I thought back to what had happened at Gehman’s hut, the way he mindlessly came at us without recognition or understanding, just swinging his hammer like some kind of zombie.
“It spread like a plague,” he said quietly. “We fought them off the best they could, but one person would go down, and then another, and then another. If Rayne hadn’t attacked when she did…I would have never gotten out of there.”
“You escaped,” Kodiak said. “And then you went Sunken anyway.”
Gehman burst out laughing, but it was a sad laugh, and he looks as though he was on the verge of tears. “Yup! Good ol’ Gehman! Nice guy Gehman! Tried making my way across the world to Stoneburg all on my own, Bindstone to Bindstone, dying along the way. I don’t even know where I was when I lost myself completely. Must have wandered back to my hut on autopilot. The next thing I knew; I was waking up on the ground with you standing over me.”
It hurt to picture Gehman trying to make it through the Dark World on his own, escaping Sheol only to fall victim to some other player or the corrupted monsters of what was once Carrethen. Someone as nice as him didn’t deserve such a cruel fate.
It was a very un-D-like feeling, which may have been attributable to the fact that my avatar was gone, but I felt bad for him and reached out and put a hand on his shoulder.
“You’re with us now, Gehman,” I told him. “And you don’t have to worry about going Sunken again. I’ll never let that happen.”

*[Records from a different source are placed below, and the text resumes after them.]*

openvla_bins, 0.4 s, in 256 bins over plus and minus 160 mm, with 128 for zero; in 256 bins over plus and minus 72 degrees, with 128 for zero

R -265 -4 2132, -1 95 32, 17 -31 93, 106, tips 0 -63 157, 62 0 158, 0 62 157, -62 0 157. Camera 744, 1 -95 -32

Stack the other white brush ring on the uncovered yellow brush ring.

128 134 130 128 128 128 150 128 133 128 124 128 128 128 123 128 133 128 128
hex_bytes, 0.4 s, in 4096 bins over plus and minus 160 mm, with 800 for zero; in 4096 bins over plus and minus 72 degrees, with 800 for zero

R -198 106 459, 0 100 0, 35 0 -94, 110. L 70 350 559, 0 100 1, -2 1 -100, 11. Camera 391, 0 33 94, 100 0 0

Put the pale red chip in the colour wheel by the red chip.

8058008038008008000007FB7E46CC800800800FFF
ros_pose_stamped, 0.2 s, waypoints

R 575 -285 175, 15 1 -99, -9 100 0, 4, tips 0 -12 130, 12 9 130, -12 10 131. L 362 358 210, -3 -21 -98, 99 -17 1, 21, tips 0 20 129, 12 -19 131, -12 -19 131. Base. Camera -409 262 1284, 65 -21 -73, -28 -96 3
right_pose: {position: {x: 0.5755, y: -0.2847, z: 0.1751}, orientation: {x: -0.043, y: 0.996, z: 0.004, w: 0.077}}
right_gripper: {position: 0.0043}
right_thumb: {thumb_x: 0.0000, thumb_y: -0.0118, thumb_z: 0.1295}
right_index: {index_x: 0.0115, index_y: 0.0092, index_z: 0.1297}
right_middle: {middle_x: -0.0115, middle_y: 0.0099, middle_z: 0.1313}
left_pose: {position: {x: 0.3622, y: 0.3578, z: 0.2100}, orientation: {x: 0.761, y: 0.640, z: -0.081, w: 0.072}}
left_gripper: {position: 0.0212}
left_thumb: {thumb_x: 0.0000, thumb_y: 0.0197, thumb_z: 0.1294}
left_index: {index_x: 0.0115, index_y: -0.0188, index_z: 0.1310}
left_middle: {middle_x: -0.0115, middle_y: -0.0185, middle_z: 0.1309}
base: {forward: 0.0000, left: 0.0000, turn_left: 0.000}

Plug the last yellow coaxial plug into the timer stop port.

Slowly, he raised his eyes to mine and looked at me. After a moment, a smile formed on his face. “Yeah, how did you do that anyway?”
“Oh, man,” I laughed. “God-like powers or something like that? I don’t know. This whole ordeal makes my brain hurt.”
“So, is that the plan, then?” Gehman asked. “Get to Sheol and help the Sunken?”
“It’s more than that,” I told him. “I’m supposed to get everyone out of here and back home.”
“How do you do that?”
I smiled and shook my head. “I wish I knew.”